Своему становлению и развитию эпоха Ренессанса в Венгрии обязана деятельности короля Матяша Корвина (1458-1490). Он был одним из тех просвещенных монархов, которые не жалели ни сил, ни средств для возвышения своего государства и придания ему блеска и всячески покровительствовали развитию при своем дворе искусства и литературы. Но не прошло и нескольких десятилетий после его смерти, как Венгрию наводнили турки, и страна на полтора века оказалась ввергнутой в непрерывную войну со всеми ее бедствиями и превратностями.
Однако упадок Венгрии был вызван не только иноземным нашествием; катастрофическое поражение в битве при Мохаче (1526) послужило сигналом для воцарения в стране самой разнузданной анархии и смуты. Из произведений венгерских писателей XVI в. вырисовывается наводящая ужас картина варварства и разгула диких, ничем не сдерживаемых страстей. Мысль о конце света овладевает умами, и тема возмездия и страшного суда настойчиво звучит в большинстве литературных произведений этого времени.
Такая воинственная и наполненная апокалиптическим страхом общественная атмосфера, казалось бы, не могла создать благоприятных условий для развития петраркистской лирики. И тем не менее одновременно с разрушительными силами в общественной жизни Венгрии возникали и проявляли себя силы созидательные. Венгерские феодалы, главным занятием которых были битвы, грабежи и насилия, мало-помалу научались употреблять свои богатства, приобретенные неблаговидными способами, на благородные цели и создавали в своих владениях дворы, в которых расцветало Возрождение. Таким образом, вторая половина XVI в. в Венгрии была ознаменована возобновлением, как бы «второй волной» Ренессанса. В этом новом расцвете культуры петраркизм занимал значительное место. Но особые исторические условия — перманентное состояние войны и неослабевающая угроза извне — придали «золотому веку» искусства в Венгрии своеобразные, специфические именно для этой страны черты.Венгерские феодальные правители, которые к середине XVI в. завоевали огромные земли и создали в своих крепостях и феодальных замках дворы, по пышности и роскоши не уступавшие дворам европейских монархов того времени, были одновременно центрами и культурными, и военными. Внутри они были обставлены с самой изысканной роскошью: прекрасные собрания картин, библиотеки, лоджии и галереи, украшенные росписью и лепкой, сады и оранжереи с редчайшими и дорогими цветами и растениями, вывезенными из-за границы; снаружи это были грозные бастионы с жерлами пушек, выглядывающими из бойниц, с головами турок, торчащими на копьях над зубцами крепостных стен, окруженных рвами с водой.

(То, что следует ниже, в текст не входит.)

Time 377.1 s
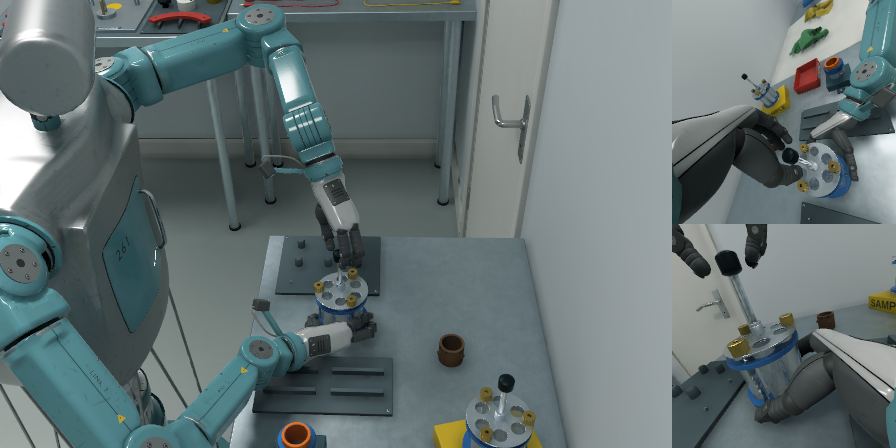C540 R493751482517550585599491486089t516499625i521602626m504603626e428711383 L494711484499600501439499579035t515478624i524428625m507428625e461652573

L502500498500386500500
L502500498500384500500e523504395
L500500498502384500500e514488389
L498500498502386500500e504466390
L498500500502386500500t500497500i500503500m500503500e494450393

Эти укрепленные замки обычно были густо населены, и население каждого из них составляло как бы модель иерархического общества. Сеньора окружали многочисленные дворяне-вассалы; еще более многочисленны были молодые люди и девицы — дети этих дворян, — присланные ими туда из родовых поместий, чтобы они обучились благородным манерам и приобрели придворный лоск; затем шли священники, учителя, множество приглашенных гостей, слуги, постоянный гарнизон замка, всегда довольно значительный, а кроме того, — содержащиеся в подземельях пленники-турки.

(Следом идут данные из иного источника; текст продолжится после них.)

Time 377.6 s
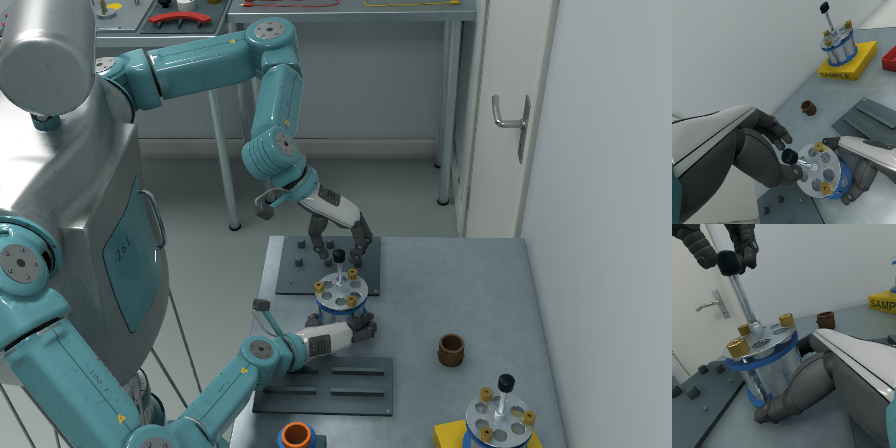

То обстоятельство, что дворы венгерских феодалов существовали, как тогда говорили, «в самой пасти турок», придавало им своеобразный характер, наложивший специфический отпечаток на всю эпоху Возрождения в Венгрии.
Во внутренних покоях таких замков жили на итальянский манер, описанный в «Придворном» Валтасара Кастильоне: слушали итальянскую музыку, читали и передавали друг другу томики Петрарки и Ариосто. Но все это происходило в среде, сохранявшей варварский, воинственный и героический дух. И литература, рождавшаяся в этой среде, отражала ее двойственную сущность.

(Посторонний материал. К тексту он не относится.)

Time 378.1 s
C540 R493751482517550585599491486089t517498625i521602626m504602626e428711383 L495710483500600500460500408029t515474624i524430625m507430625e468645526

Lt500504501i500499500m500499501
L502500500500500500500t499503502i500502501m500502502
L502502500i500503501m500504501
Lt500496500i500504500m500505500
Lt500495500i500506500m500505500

В эпоху позднего Ренессанса — во второй половине XVI в., когда вся культура и образ жизни в Европе приобрели гедонистическую утонченность, культура Венгрии не могла позволить себе ни оторваться от суровой реальной жизни, ни окунуться в праздное времяпрепровождение. И венгерская аристократия, давшая отечественной литературе ее первых великих поэтов, была твердо убеждена в том, что книги и оружие, перо и сабля неотделимы друг от друга.